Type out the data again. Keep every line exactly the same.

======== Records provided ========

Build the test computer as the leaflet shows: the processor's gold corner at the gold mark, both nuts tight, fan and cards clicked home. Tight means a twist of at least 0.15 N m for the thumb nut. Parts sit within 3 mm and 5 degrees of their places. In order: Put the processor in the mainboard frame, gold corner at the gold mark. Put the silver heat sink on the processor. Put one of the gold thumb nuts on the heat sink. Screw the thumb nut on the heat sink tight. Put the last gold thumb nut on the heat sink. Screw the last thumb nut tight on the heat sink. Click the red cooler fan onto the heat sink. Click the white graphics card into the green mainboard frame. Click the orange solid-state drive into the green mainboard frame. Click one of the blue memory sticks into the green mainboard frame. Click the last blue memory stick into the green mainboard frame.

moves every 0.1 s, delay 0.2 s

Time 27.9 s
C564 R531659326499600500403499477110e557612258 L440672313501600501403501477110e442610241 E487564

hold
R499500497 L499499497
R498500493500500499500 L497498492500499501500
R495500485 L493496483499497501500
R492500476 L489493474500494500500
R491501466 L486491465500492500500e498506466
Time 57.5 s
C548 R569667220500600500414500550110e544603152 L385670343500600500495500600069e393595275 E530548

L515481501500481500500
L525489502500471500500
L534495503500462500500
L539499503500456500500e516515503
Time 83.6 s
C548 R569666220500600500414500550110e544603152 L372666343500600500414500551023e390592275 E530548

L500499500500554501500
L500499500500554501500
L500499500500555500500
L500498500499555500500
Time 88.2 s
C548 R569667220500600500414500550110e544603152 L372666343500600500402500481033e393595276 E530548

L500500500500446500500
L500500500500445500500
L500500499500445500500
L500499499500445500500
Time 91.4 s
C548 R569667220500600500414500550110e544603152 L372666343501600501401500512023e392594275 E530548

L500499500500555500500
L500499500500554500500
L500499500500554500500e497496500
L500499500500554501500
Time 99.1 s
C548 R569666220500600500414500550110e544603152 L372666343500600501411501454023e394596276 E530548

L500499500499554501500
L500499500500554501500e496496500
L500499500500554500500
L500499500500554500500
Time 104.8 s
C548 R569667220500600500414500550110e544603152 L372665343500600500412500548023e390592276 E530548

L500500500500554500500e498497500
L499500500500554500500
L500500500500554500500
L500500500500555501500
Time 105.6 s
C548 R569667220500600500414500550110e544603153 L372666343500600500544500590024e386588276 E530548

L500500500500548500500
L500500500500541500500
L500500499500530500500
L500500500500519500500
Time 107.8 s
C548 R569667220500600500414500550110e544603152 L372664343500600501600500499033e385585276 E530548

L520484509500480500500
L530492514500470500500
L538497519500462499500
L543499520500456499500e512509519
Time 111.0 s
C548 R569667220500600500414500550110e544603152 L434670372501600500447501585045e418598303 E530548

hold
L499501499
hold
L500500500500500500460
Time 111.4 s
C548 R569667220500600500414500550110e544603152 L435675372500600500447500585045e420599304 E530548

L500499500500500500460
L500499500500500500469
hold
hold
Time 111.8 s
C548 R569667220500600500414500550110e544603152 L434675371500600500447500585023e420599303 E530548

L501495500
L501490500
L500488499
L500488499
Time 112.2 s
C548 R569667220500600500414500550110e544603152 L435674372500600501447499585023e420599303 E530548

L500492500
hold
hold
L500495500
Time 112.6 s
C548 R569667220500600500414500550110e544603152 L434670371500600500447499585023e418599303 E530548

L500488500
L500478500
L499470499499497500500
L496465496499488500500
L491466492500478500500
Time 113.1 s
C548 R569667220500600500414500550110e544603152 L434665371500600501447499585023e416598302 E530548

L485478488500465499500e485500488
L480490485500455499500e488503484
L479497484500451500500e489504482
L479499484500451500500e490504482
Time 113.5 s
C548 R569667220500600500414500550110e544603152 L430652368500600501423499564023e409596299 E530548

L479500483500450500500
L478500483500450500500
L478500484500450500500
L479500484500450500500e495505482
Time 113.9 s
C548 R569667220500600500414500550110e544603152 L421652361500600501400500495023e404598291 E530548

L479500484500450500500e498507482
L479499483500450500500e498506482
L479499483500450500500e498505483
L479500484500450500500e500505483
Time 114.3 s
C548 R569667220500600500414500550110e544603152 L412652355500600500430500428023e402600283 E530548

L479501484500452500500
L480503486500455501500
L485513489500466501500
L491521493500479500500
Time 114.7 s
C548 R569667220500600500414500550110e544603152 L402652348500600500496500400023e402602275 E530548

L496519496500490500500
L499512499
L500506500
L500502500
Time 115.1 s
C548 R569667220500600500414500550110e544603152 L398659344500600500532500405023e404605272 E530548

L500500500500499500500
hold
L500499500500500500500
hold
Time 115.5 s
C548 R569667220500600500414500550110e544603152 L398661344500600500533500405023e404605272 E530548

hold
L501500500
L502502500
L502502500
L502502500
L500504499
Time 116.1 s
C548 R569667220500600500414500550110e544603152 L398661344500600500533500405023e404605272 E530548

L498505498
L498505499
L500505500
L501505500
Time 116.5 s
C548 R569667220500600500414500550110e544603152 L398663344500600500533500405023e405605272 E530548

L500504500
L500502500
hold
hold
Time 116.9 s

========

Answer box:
Build the test computer as the leaflet shows: the processor's gold corner at the gold mark, both nuts tight, fan and cards clicked home. Tight means a twist of at least 0.15 N m for the thumb nut. Parts sit within 3 mm and 5 degrees of their places. In order: Put the processor in the mainboard frame, gold corner at the gold mark. Put the silver heat sink on the processor. Put one of the gold thumb nuts on the heat sink. Screw the thumb nut on the heat sink tight. Put the last gold thumb nut on the heat sink. Screw the last thumb nut tight on the heat sink. Click the red cooler fan onto the heat sink. Click the white graphics card into the green mainboard frame. Click the orange solid-state drive into the green mainboard frame. Click one of the blue memory sticks into the green mainboard frame. Click the last blue memory stick into the green mainboard frame.

moves every 0.1 s, delay 0.2 s

Time 27.9 s
C564 R531659326499600500403499477110e557612258 L440672313501600501403501477110e442610241 E487564

hold
R499500497 L499499497
R498500493500500499500 L497498492500499501500
R495500485 L493496483499497501500
R492500476 L489493474500494500500
R491501466 L486491465500492500500e498506466
Time 57.5 s
C548 R569667220500600500414500550110e544603152 L385670343500600500495500600069e393595275 E530548

L515481501500481500500
L525489502500471500500
L534495503500462500500
L539499503500456500500e516515503
Time 83.6 s
C548 R569666220500600500414500550110e544603152 L372666343500600500414500551023e390592275 E530548

L500499500500554501500
L500499500500554501500
L500499500500555500500
L500498500499555500500
Time 88.2 s
C548 R569667220500600500414500550110e544603152 L372666343500600500402500481033e393595276 E530548

L500500500500446500500
L500500500500445500500
L500500499500445500500
L500499499500445500500
Time 91.4 s
C548 R569667220500600500414500550110e544603152 L372666343501600501401500512023e392594275 E530548

L500499500500555500500
L500499500500554500500
L500499500500554500500e497496500
L500499500500554501500
Time 99.1 s
C548 R569666220500600500414500550110e544603152 L372666343500600501411501454023e394596276 E530548

L500499500499554501500
L500499500500554501500e496496500
L500499500500554500500
L500499500500554500500
Time 104.8 s
C548 R569667220500600500414500550110e544603152 L372665343500600500412500548023e390592276 E530548

L500500500500554500500e498497500
L499500500500554500500
L500500500500554500500
L500500500500555501500
Time 105.6 s
C548 R569667220500600500414500550110e544603153 L372666343500600500544500590024e386588276 E530548

L500500500500548500500
L500500500500541500500
L500500499500530500500
L500500500500519500500
Time 107.8 s
C548 R569667220500600500414500550110e544603152 L372664343500600501600500499033e385585276 E530548

L520484509500480500500
L530492514500470500500
L538497519500462499500
L543499520500456499500e512509519
Time 111.0 s
C548 R569667220500600500414500550110e544603152 L434670372501600500447501585045e418598303 E530548

hold
L499501499
hold
L500500500500500500460
Time 111.4 s
C548 R569667220500600500414500550110e544603152 L435675372500600500447500585045e420599304 E530548

L500499500500500500460
L500499500500500500469
hold
hold
Time 111.8 s
C548 R569667220500600500414500550110e544603152 L434675371500600500447500585023e420599303 E530548

L501495500
L501490500
L500488499
L500488499
Time 112.2 s
C548 R569667220500600500414500550110e544603152 L435674372500600501447499585023e420599303 E530548

L500492500
hold
hold
L500495500
Time 112.6 s
C548 R569667220500600500414500550110e544603152 L434670371500600500447499585023e418599303 E530548

L500488500
L500478500
L499470499499497500500
L496465496499488500500
L491466492500478500500
Time 113.1 s
C548 R569667220500600500414500550110e544603152 L434665371500600501447499585023e416598302 E530548

L485478488500465499500e485500488
L480490485500455499500e488503484
L479497484500451500500e489504482
L479499484500451500500e490504482
Time 113.5 s
C548 R569667220500600500414500550110e544603152 L430652368500600501423499564023e409596299 E530548

L479500483500450500500
L478500483500450500500
L478500484500450500500
L479500484500450500500e495505482
Time 113.9 s
C548 R569667220500600500414500550110e544603152 L421652361500600501400500495023e404598291 E530548

L479500484500450500500e498507482
L479499483500450500500e498506482
L479499483500450500500e498505483
L479500484500450500500e500505483
Time 114.3 s
C548 R569667220500600500414500550110e544603152 L412652355500600500430500428023e402600283 E530548

L479501484500452500500
L480503486500455501500
L485513489500466501500
L491521493500479500500
Time 114.7 s
C548 R569667220500600500414500550110e544603152 L402652348500600500496500400023e402602275 E530548

L496519496500490500500
L499512499
L500506500
L500502500
Time 115.1 s
C548 R569667220500600500414500550110e544603152 L398659344500600500532500405023e404605272 E530548

L500500500500499500500
hold
L500499500500500500500
hold
Time 115.5 s
C548 R569667220500600500414500550110e544603152 L398661344500600500533500405023e404605272 E530548

hold
L501500500
L502502500
L502502500
L502502500
L500504499
Time 116.1 s
C548 R569667220500600500414500550110e544603152 L398661344500600500533500405023e404605272 E530548

L498505498
L498505499
L500505500
L501505500
Time 116.5 s
C548 R569667220500600500414500550110e544603152 L398663344500600500533500405023e405605272 E530548

L500504500
L500502500
hold
hold
Time 116.9 s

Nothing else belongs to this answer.